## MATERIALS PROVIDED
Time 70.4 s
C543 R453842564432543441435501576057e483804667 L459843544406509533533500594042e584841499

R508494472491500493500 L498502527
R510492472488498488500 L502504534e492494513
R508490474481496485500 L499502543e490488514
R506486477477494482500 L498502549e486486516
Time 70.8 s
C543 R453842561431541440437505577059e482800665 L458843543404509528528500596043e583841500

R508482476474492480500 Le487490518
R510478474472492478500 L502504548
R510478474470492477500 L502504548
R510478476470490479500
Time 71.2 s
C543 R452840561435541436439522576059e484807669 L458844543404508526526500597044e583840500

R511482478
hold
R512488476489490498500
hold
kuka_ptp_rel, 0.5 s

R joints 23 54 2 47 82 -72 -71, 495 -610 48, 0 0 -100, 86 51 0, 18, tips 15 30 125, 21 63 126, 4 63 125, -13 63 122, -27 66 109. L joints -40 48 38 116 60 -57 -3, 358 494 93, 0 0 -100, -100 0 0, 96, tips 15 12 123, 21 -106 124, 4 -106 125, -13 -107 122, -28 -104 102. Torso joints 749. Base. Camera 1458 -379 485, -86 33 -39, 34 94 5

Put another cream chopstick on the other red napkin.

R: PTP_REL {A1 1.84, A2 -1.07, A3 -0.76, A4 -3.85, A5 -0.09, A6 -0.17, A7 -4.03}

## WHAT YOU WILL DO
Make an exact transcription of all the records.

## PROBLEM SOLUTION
Time 70.4 s
C543 R453842564432543441435501576057e483804667 L459843544406509533533500594042e584841499

R508494472491500493500 L498502527
R510492472488498488500 L502504534e492494513
R508490474481496485500 L499502543e490488514
R506486477477494482500 L498502549e486486516
Time 70.8 s
C543 R453842561431541440437505577059e482800665 L458843543404509528528500596043e583841500

R508482476474492480500 Le487490518
R510478474472492478500 L502504548
R510478474470492477500 L502504548
R510478476470490479500
Time 71.2 s
C543 R452840561435541436439522576059e484807669 L458844543404508526526500597044e583840500

R511482478
hold
R512488476489490498500
hold
kuka_ptp_rel, 0.5 s

R joints 23 54 2 47 82 -72 -71, 495 -610 48, 0 0 -100, 86 51 0, 18, tips 15 30 125, 21 63 126, 4 63 125, -13 63 122, -27 66 109. L joints -40 48 38 116 60 -57 -3, 358 494 93, 0 0 -100, -100 0 0, 96, tips 15 12 123, 21 -106 124, 4 -106 125, -13 -107 122, -28 -104 102. Torso joints 749. Base. Camera 1458 -379 485, -86 33 -39, 34 94 5

Put another cream chopstick on the other red napkin.

R: PTP_REL {A1 1.84, A2 -1.07, A3 -0.76, A4 -3.85, A5 -0.09, A6 -0.17, A7 -4.03}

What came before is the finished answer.